In the landmark 1999 decision of R. v Gladue, the Supreme Court of Canada recognized that the purpose of this section was to respond to the problem of the overrepresentation of Indigenous people in prison.
The Supreme Court said that sentencing judges must consider the unique systemic or background factors that may have played a part in bringing the particular Indigenous offender before the courts and the types of sanctions that may be appropriate because of their Indigenous heritage or connection.
Gladue principles have since been used in other contexts
Since the Gladue decision was handed down, similar principles have been used in other contexts to inform exercises of decision-making.
A consideration of the realities of the Indigenous people appearing before decision-makers in the criminal justice system has been applied in contexts including bail hearings, extradition hearings and parole hearings.
Indigenous man who had difficult background shot and killed university student
The case of R. v King concerned an Indigenous man who shot and killed a person in downtown Hamilton. The accused was 19 years old and “had a very difficult background” according to the Court – his parents were alcoholics and he was placed into foster care. He had an extensive criminal record, no fixed address and multiple drug addictions.
After the accused was violently robbed, he purchased a gun to protect himself. On the day in question, after consuming crystal methamphetamine and alcohol, he went to sell drugs to a new client.
En route, the accused had an altercation with a group outside a mosque. After showing his gun to try and defuse the situation, a young university student from this group ran after him and the accused turned and fired his gun, killing him.
After being acquitted, Crown appealed arguing that prior convictions should not have been excluded
The accused was charged with second-degree murder. He testified at trial that he believed the victim had a gun and argued self-defence. The jury returned a verdict of not guilty, however, the Crown appealed the acquittal on several grounds.

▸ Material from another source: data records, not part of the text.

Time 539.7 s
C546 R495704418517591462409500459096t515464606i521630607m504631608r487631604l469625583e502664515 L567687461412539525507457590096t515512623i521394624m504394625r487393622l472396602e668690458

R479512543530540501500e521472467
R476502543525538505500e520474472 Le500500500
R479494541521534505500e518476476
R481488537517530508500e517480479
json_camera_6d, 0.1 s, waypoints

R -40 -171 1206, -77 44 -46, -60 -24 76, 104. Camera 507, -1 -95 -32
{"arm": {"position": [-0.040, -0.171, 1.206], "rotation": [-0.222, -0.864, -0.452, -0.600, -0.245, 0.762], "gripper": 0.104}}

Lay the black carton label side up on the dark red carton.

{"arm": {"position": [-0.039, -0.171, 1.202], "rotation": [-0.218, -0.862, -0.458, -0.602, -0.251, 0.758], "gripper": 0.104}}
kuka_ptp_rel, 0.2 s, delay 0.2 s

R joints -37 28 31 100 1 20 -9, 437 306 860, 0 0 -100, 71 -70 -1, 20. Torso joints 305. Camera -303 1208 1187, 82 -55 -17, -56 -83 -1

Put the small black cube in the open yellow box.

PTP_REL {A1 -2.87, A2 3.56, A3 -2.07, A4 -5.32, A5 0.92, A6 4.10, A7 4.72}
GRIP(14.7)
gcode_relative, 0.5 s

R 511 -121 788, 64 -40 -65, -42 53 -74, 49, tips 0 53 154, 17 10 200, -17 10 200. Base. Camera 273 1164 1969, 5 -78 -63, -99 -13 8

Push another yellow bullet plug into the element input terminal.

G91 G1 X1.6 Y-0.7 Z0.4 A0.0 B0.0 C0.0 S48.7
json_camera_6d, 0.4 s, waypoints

The accused had 29 convictions, including eight as an adult. When an accused chooses to testify, they place their credibility at issue, which normally allows the Crown to adduce evidence of prior convictions. However, this can cause significant prejudice and the trial judge can exclude convictions where the prejudicial effect outweighs the probative value arising from the criminal record.
The accused in this case brought an application to exclude some of the convictions, arguing:
“that because of the [accused’s] Indigeneity, if the jury were to learn about the extent of his criminal record, there was a heightened risk that it could cause an increased degree of prejudice to him”.
The trial judge excluded many of the convictions, including all those related to assault, relying on the Gladue principles.
Parties agreed on the need to consider the realities of the Indigenous accused
On appeal, the Crown argued that the judge erred in the methodology he used when considering those principles.
The Court of Appeal noted that the parties agreed that trial judges hearing an application to exclude convictions ought to take account of the “realities of an Indigenous accused appearing before them, including the consequences of overt and systemic racism experienced by Indigenous people”. However, the parties disagreed over how to operationalize this.
Court decided trial judge’s consideration of Gladue principles was appropriate; dismissed the Crown’s appeal
The Court of Appeal explained that trial judges consider four factors when deciding applications to exclude convictions – the nature of the convictions, the similarity between the convictions and the charge faced, how recent the convictions were, and the risk of presenting a distorted picture to the jury.
Several of these factors may require further specifics to be considered in order to put the judge in a position to assess the probative value and prejudice of admitting the convictions. The Court explained:
“For the purposes of the analysis, it does not matter whether the application of the Gladue principles is conceptualized as a separate step in the … analysis or a further specification of the existing … factors – the substance of the analysis will be the same.”
For example, when it comes to assessing prejudice, trial judges are required to take notice of the fact that Indigenous people are often subject to racism, which prevents the jury from evaluating their credibility accurately.
The Court dismissed the Crown’s appeal in this case, finding that the trial judge correctly considered the accused’s Indigeneity and personal circumstances.